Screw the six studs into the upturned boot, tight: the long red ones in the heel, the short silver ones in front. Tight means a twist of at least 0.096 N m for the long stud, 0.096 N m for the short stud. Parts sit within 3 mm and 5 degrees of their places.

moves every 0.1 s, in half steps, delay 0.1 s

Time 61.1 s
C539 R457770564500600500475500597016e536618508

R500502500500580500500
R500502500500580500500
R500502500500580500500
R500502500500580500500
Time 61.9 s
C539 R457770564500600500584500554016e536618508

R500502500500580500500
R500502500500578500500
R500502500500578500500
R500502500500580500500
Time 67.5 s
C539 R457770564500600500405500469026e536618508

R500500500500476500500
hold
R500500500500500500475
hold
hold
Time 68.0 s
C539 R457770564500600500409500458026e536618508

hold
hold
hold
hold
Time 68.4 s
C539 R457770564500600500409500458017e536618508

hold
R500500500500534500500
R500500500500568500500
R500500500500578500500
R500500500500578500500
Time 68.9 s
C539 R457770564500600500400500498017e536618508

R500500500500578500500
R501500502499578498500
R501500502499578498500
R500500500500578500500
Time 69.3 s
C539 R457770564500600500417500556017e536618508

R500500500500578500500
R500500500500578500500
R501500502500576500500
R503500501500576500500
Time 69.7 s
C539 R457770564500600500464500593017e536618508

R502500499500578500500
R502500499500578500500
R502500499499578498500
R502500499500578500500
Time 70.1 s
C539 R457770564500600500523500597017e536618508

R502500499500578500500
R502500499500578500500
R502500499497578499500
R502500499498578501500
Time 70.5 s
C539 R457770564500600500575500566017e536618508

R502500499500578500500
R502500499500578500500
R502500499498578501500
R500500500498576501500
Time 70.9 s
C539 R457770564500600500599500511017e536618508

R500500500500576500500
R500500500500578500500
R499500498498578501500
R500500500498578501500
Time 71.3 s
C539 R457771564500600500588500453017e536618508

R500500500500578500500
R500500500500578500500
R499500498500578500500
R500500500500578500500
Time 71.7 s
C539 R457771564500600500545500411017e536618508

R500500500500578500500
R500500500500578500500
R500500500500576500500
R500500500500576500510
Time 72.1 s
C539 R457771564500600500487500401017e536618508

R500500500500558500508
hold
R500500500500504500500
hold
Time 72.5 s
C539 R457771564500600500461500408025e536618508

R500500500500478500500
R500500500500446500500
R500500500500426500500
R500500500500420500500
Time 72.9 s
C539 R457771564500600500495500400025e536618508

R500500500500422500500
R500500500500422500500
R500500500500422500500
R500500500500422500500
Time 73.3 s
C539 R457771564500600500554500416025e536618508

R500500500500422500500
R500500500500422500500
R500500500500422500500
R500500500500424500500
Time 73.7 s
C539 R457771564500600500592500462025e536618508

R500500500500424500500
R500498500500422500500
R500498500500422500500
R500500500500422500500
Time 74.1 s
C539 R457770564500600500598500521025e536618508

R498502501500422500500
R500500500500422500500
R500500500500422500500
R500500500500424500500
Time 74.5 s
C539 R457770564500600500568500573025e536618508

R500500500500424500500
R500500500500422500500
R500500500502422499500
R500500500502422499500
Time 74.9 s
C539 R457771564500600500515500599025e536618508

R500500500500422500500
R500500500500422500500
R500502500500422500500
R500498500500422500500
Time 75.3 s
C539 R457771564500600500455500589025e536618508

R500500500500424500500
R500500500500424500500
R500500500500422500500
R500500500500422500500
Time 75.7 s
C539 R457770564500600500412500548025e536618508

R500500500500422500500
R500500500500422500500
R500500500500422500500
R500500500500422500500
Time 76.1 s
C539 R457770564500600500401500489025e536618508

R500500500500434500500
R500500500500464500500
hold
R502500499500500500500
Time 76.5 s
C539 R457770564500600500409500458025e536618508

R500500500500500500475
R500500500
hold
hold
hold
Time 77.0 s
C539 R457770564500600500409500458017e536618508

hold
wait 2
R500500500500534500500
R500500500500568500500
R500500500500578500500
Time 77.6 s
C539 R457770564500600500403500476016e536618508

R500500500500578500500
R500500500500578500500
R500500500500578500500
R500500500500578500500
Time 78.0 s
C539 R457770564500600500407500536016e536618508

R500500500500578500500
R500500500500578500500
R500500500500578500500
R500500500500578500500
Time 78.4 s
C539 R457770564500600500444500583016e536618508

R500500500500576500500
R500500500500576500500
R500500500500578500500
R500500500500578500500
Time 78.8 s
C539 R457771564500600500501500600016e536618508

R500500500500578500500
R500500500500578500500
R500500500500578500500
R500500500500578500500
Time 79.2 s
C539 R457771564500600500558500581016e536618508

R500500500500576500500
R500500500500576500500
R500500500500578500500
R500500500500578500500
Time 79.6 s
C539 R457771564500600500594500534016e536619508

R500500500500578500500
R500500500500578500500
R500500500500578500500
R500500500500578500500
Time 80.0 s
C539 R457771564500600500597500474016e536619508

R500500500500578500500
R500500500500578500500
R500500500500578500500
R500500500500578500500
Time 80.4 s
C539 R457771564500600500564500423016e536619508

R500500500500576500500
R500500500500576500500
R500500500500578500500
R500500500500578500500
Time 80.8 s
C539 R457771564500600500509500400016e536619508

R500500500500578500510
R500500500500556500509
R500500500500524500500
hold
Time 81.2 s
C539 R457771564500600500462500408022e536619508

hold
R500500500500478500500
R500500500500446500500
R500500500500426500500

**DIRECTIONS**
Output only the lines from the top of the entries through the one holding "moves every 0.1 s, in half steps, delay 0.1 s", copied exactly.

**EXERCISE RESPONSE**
Screw the six studs into the upturned boot, tight: the long red ones in the heel, the short silver ones in front. Tight means a twist of at least 0.096 N m for the long stud, 0.096 N m for the short stud. Parts sit within 3 mm and 5 degrees of their places.

moves every 0.1 s, in half steps, delay 0.1 s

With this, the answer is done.